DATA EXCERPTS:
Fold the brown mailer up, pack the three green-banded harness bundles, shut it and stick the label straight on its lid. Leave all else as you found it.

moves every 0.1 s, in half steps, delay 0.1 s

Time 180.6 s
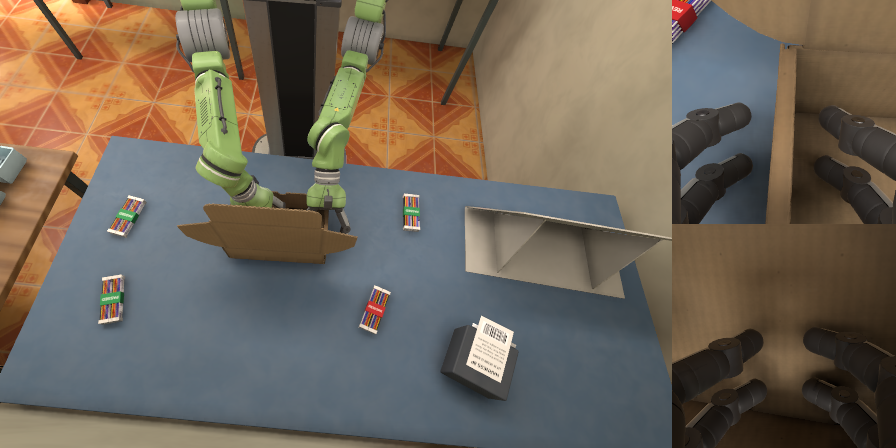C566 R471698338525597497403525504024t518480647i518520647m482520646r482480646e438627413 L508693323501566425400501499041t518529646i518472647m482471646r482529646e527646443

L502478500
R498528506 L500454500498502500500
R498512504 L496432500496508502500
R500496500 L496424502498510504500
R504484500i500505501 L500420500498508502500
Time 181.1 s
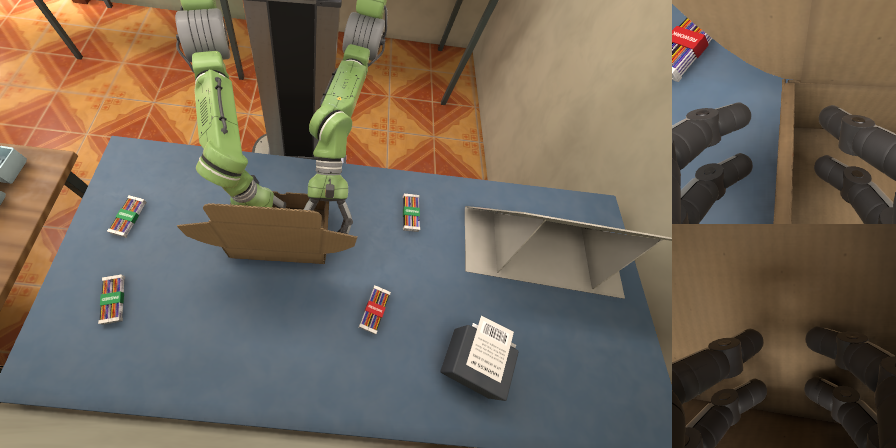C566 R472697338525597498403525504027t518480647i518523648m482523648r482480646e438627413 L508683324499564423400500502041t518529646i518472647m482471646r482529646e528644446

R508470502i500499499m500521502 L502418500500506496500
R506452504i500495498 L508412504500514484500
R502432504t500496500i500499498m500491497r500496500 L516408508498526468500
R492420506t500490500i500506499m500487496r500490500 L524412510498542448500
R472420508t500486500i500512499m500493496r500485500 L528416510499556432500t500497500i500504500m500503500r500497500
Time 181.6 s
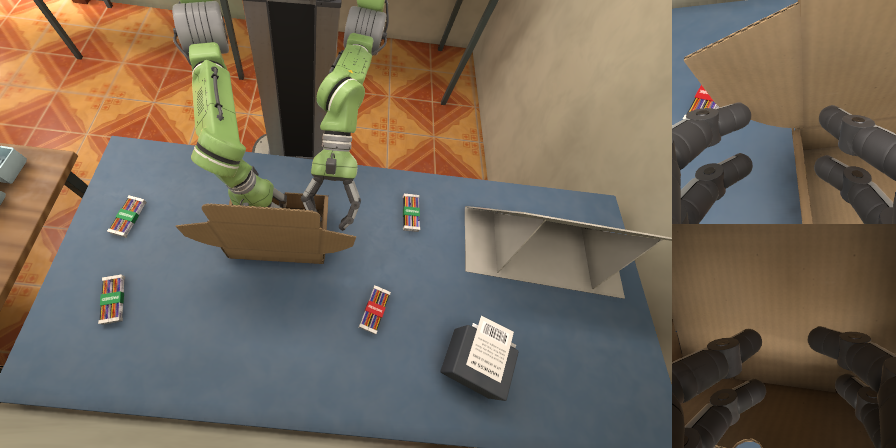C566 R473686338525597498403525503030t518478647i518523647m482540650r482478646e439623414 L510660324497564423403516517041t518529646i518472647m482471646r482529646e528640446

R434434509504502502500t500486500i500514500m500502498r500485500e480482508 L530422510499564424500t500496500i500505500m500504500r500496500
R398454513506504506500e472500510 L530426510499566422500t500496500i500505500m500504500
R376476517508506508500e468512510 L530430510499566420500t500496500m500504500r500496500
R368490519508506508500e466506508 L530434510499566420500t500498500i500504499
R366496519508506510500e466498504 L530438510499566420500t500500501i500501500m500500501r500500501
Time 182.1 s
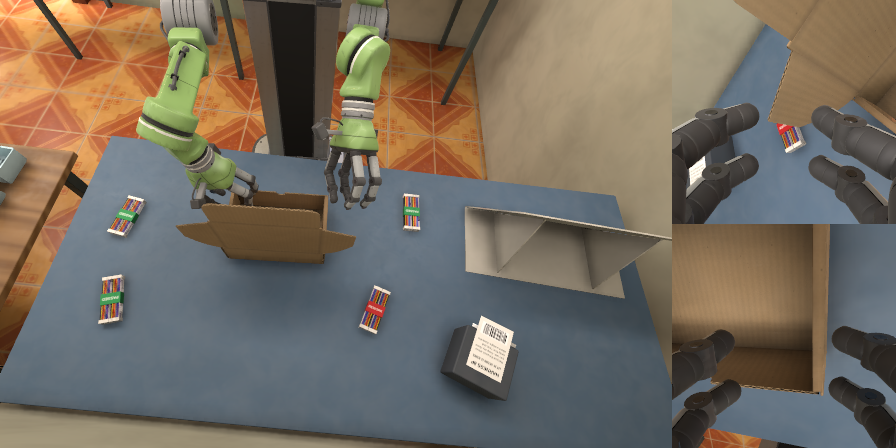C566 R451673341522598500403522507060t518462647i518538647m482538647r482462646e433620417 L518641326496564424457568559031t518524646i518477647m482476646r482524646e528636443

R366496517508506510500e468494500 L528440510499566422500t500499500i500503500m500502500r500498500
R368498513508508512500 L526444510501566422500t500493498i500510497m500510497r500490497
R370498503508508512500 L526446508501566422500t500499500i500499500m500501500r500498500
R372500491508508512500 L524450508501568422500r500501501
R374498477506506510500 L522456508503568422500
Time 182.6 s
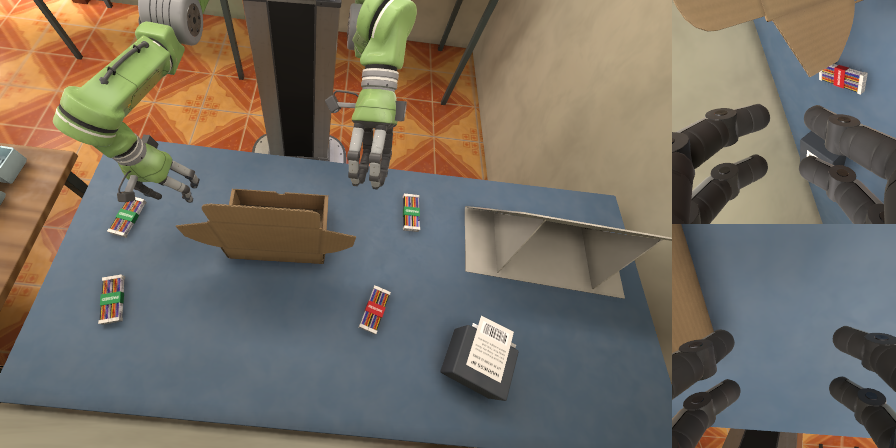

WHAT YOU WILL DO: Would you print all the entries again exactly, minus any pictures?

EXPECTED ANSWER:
Fold the brown mailer up, pack the three green-banded harness bundles, shut it and stick the label straight on its lid. Leave all else as you found it.

moves every 0.1 s, in half steps, delay 0.1 s

Time 180.6 s
C566 R471698338525597497403525504024t518480647i518520647m482520646r482480646e438627413 L508693323501566425400501499041t518529646i518472647m482471646r482529646e527646443

L502478500
R498528506 L500454500498502500500
R498512504 L496432500496508502500
R500496500 L496424502498510504500
R504484500i500505501 L500420500498508502500
Time 181.1 s
C566 R472697338525597498403525504027t518480647i518523648m482523648r482480646e438627413 L508683324499564423400500502041t518529646i518472647m482471646r482529646e528644446

R508470502i500499499m500521502 L502418500500506496500
R506452504i500495498 L508412504500514484500
R502432504t500496500i500499498m500491497r500496500 L516408508498526468500
R492420506t500490500i500506499m500487496r500490500 L524412510498542448500
R472420508t500486500i500512499m500493496r500485500 L528416510499556432500t500497500i500504500m500503500r500497500
Time 181.6 s
C566 R473686338525597498403525503030t518478647i518523647m482540650r482478646e439623414 L510660324497564423403516517041t518529646i518472647m482471646r482529646e528640446

R434434509504502502500t500486500i500514500m500502498r500485500e480482508 L530422510499564424500t500496500i500505500m500504500r500496500
R398454513506504506500e472500510 L530426510499566422500t500496500i500505500m500504500
R376476517508506508500e468512510 L530430510499566420500t500496500m500504500r500496500
R368490519508506508500e466506508 L530434510499566420500t500498500i500504499
R366496519508506510500e466498504 L530438510499566420500t500500501i500501500m500500501r500500501
Time 182.1 s
C566 R451673341522598500403522507060t518462647i518538647m482538647r482462646e433620417 L518641326496564424457568559031t518524646i518477647m482476646r482524646e528636443

R366496517508506510500e468494500 L528440510499566422500t500499500i500503500m500502500r500498500
R368498513508508512500 L526444510501566422500t500493498i500510497m500510497r500490497
R370498503508508512500 L526446508501566422500t500499500i500499500m500501500r500498500
R372500491508508512500 L524450508501568422500r500501501
R374498477506506510500 L522456508503568422500
Time 182.6 s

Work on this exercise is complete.